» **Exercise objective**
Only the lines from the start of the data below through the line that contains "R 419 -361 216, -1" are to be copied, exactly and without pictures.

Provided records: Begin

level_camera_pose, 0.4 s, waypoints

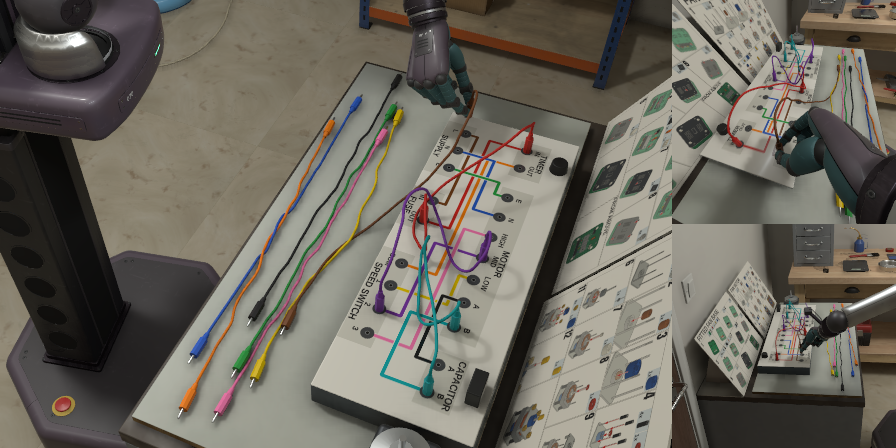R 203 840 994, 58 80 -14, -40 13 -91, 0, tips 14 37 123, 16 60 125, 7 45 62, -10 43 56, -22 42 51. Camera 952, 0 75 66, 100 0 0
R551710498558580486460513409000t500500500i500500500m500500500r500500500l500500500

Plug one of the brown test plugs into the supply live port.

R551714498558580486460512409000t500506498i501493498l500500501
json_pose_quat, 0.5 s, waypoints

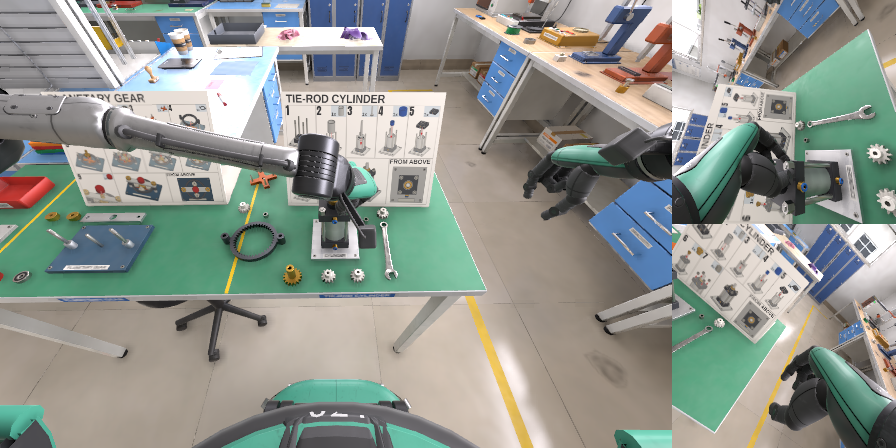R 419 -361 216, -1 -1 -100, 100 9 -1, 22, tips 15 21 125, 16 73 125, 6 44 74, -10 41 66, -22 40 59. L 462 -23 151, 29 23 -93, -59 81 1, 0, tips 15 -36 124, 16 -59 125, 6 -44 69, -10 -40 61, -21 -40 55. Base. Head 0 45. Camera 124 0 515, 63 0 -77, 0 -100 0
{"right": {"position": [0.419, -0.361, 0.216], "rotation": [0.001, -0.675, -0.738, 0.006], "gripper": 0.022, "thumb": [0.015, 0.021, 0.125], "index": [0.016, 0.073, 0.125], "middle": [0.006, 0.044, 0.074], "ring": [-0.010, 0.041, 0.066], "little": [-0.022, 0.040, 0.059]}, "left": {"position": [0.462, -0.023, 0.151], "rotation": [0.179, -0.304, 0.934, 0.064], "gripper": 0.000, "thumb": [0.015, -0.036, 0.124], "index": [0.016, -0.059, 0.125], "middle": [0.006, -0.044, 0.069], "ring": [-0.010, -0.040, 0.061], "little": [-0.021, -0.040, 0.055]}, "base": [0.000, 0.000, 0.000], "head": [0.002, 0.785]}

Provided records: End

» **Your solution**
level_camera_pose, 0.4 s, waypoints

R 203 840 994, 58 80 -14, -40 13 -91, 0, tips 14 37 123, 16 60 125, 7 45 62, -10 43 56, -22 42 51. Camera 952, 0 75 66, 100 0 0
R551710498558580486460513409000t500500500i500500500m500500500r500500500l500500500

Plug one of the brown test plugs into the supply live port.

R551714498558580486460512409000t500506498i501493498l500500501
json_pose_quat, 0.5 s, waypoints

R 419 -361 216, -1 -1 -100, 100 9 -1, 22, tips 15 21 125, 16 73 125, 6 44 74, -10 41 66, -22 40 59. L 462 -23 151, 29 23 -93, -59 81 1, 0, tips 15 -36 124, 16 -59 125, 6 -44 69, -10 -40 61, -21 -40 55. Base. Head 0 45. Camera 124 0 515, 63 0 -77, 0 -100 0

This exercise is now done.